Только Смирнова могла не только так сказать, но обратить силы, время, дар для выполнения этой задачи. Расточительно, радостно, неутомимо.
И на каждой встрече – открытие нового и в известном, приглашение задуматься, удивиться, оглянуться на себя.
Каждый раз – обещание, утверждение, что состоявшаяся читательская судьба, захваченная властью Книги, преображает, продлевает судьбу человеческую .
Бывает: «Человек сложной души сам представляет собой творение искусства – ибо жизнь, подобна поэзии, тоже создает свои шедевры», - заметил О. Уальд, о котором она написала глубокое исследование. Очень редко, но случатся и такое чудо.

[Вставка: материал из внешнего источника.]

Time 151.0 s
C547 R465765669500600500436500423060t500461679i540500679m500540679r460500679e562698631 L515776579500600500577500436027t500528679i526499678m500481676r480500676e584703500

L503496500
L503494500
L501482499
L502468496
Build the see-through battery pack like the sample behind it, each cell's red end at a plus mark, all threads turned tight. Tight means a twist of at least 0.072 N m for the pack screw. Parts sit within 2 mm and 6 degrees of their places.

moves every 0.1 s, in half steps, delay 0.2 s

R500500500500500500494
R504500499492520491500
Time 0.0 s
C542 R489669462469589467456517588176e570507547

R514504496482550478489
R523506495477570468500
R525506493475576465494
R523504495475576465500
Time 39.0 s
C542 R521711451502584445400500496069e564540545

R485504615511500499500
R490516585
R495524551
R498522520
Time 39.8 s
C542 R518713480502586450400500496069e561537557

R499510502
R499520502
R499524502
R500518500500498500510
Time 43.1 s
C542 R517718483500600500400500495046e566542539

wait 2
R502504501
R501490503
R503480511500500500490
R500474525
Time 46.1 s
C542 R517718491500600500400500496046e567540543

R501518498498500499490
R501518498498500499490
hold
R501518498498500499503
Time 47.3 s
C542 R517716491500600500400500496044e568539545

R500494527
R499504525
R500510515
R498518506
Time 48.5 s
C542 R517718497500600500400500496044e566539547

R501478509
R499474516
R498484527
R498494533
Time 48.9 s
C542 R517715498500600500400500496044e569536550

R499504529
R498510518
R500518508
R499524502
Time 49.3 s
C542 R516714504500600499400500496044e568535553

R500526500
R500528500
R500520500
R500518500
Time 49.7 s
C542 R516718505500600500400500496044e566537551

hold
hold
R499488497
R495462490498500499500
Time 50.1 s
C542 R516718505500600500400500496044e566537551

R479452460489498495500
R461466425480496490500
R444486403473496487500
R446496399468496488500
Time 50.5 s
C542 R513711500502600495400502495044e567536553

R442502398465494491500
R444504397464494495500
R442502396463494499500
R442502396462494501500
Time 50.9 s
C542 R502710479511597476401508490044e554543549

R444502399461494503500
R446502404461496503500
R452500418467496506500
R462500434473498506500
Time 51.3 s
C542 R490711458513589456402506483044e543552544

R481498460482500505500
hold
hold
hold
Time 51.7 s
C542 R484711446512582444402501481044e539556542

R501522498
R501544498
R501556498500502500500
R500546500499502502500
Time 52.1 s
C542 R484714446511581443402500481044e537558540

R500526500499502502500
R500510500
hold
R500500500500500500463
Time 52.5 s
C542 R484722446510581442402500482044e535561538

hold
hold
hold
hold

Воплощением подобного прекрасного события для меня и очень многих является Наталья Смирнова. И так радостно, что оно произошло в наше время и в нашем городе…
"Явное торжество духа.
Воочию — дух, что удивительно, как жизнь вообще допустила"(Блок)
Допустила удивительная жизнь и жила в нашем городе
Наталья Анатольевна Смирнова.
Объять все, что она успела открыть, постичь, назвать, воспеть мне не по силам.
Ее заслуги перед национальными культурами республики огромны, они неизвестны чиновникам от культуры, что менее всего беспокоило ее, но как обеднели мы все...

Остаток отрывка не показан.